15 Temmuz darbe girişiminin üzerinden bir hafta geçti. Bu süre içerisinde darbeye dair soru işaretleri ve AKP hükümetinin bundan sonra ne yapacağı az-çok belli oldu. Halen kafa karışıklığına yol açan yönler olmakla birlikte; asıl yoğunlaşılması gereken yön, devrimci ve demokratların ne yapması gerektiğidir.

Elbette darbenin kim ya da kimler tarafından yapıldığı, arkasında hangi emperyalist gücün bulunduğu, hangi amaçların güdüldüğü, zamanlaması gibi pek çok soru yanıtlanmalı, doğru bir tahlil yapılmalıdır.
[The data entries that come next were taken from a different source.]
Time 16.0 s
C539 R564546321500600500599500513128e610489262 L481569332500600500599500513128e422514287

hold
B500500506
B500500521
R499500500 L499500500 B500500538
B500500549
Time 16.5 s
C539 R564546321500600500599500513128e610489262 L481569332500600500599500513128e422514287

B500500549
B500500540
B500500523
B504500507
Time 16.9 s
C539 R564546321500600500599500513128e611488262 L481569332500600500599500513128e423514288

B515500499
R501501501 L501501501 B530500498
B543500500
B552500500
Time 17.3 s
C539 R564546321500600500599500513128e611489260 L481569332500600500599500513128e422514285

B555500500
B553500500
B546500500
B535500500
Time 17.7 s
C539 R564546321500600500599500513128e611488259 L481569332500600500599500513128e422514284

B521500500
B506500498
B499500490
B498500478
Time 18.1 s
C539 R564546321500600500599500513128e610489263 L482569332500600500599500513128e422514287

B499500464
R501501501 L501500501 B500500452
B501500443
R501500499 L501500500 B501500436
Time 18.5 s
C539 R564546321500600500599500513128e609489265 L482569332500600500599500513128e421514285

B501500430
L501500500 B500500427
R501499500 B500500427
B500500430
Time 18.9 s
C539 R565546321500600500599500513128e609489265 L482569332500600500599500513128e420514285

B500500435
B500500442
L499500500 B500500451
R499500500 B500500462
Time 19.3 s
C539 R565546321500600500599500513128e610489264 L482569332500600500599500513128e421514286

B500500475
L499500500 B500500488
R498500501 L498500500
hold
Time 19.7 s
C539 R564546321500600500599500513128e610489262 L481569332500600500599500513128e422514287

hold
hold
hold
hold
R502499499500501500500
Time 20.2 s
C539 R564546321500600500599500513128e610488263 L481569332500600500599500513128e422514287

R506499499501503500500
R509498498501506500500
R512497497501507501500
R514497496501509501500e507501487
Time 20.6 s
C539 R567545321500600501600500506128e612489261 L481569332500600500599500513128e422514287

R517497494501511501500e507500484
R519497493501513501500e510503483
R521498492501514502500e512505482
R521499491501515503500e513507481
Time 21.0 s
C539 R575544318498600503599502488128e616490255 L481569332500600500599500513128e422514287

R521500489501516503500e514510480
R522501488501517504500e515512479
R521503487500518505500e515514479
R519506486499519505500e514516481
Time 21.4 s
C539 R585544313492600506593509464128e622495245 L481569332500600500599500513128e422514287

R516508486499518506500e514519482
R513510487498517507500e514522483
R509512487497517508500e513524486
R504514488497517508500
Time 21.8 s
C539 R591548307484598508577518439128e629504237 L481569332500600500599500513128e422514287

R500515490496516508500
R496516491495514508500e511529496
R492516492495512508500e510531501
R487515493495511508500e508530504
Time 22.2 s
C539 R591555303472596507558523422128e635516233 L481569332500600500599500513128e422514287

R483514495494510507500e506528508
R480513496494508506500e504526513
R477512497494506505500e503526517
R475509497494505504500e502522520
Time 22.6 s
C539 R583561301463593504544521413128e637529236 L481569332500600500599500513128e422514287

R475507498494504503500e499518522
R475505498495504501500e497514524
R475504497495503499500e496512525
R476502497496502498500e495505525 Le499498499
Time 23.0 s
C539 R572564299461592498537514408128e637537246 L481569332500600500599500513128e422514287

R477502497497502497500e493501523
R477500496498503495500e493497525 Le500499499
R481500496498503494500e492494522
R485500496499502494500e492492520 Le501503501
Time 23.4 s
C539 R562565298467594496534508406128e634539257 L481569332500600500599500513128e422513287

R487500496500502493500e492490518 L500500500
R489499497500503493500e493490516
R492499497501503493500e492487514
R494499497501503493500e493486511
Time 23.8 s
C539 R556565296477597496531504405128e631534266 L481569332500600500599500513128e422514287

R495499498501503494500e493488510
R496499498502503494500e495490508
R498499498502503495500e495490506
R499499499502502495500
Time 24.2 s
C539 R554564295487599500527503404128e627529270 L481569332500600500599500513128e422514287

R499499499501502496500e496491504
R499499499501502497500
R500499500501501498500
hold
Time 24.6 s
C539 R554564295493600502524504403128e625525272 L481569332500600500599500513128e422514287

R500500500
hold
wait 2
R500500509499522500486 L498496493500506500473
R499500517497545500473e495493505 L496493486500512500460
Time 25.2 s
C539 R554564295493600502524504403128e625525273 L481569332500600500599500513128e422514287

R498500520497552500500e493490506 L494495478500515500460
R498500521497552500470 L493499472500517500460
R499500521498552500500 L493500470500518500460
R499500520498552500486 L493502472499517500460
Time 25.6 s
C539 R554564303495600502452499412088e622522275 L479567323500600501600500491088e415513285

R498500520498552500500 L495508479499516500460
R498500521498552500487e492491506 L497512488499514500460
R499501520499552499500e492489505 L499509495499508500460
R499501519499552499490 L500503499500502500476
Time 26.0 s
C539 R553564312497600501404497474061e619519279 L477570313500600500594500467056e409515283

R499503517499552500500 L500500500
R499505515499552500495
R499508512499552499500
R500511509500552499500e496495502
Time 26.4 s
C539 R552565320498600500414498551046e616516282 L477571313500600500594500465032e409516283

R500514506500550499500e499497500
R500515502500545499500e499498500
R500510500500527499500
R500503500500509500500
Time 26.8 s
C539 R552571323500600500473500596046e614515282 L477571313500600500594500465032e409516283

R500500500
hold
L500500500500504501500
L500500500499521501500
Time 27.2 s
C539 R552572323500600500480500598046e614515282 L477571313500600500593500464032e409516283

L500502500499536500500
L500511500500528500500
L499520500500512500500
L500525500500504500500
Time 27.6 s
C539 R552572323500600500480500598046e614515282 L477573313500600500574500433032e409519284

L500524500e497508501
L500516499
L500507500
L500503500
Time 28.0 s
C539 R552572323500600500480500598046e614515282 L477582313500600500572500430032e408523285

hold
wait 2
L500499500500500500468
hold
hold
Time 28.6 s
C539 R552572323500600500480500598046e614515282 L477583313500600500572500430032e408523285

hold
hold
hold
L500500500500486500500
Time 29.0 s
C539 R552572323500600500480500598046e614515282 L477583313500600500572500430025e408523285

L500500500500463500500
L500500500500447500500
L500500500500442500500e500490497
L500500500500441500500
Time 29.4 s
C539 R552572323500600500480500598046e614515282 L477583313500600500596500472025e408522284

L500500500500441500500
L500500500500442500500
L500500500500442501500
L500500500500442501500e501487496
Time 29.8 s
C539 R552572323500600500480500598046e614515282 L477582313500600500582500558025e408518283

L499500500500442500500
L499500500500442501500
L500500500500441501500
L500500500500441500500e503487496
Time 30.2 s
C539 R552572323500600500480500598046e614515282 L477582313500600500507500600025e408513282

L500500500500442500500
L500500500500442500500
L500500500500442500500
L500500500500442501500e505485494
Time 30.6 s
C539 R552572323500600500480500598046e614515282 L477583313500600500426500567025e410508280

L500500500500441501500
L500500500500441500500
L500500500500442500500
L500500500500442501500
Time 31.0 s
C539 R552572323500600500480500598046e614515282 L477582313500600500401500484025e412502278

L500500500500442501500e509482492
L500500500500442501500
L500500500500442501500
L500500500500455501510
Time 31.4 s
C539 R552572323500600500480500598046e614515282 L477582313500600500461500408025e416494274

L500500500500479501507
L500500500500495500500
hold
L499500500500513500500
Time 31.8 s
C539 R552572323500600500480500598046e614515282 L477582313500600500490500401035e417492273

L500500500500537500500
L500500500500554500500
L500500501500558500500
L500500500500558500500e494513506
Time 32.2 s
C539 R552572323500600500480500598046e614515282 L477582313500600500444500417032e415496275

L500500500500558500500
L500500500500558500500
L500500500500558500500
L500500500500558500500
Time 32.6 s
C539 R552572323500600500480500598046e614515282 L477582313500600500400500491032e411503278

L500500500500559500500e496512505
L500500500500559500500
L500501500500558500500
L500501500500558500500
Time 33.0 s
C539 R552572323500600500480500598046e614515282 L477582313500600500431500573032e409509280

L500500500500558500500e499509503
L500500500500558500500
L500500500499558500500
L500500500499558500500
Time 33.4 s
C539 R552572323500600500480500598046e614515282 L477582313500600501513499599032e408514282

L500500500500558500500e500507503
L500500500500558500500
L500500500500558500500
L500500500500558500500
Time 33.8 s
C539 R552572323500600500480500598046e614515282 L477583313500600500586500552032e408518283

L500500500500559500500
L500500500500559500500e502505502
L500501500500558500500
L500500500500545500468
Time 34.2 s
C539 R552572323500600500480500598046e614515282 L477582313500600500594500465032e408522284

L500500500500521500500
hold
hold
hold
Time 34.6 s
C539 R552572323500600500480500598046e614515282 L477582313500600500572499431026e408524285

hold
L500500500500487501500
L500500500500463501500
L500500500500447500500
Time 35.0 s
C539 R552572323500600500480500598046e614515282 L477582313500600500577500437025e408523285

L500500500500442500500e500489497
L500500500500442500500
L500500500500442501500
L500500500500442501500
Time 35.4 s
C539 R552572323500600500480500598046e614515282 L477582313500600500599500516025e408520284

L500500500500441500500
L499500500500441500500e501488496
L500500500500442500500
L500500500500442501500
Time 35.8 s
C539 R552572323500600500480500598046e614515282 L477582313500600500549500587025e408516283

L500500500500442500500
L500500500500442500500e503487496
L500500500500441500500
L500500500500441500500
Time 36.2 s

Sözkonusu olgu ve olaylar doğru bir şekilde değerlendirilemez ise, ona karşı mücadele de sorunlu ve eksik olur. Ne var ki, darbenin niteliğini tartışma adına tavırsız ve hareketsiz kalmak kabul edilemez.

15 Temmuz’dan bu yana birçok devrimci, demokrat kurum, kitle örgütleri, sendikalar açıklamalar yaptılar. İçlerinde birbirine aykırı görüşler bulunsa da  (darbe girişiminin nedeni, arkasındaki güçler vb) kesişilen nokta, “asker-sivil darbeye karşı” olmaktı. Fakat bu doğrultuda ne tek tek kurumlar, ne de birleşik bir şekilde eylemsel bir duruş ortaya konulabildi.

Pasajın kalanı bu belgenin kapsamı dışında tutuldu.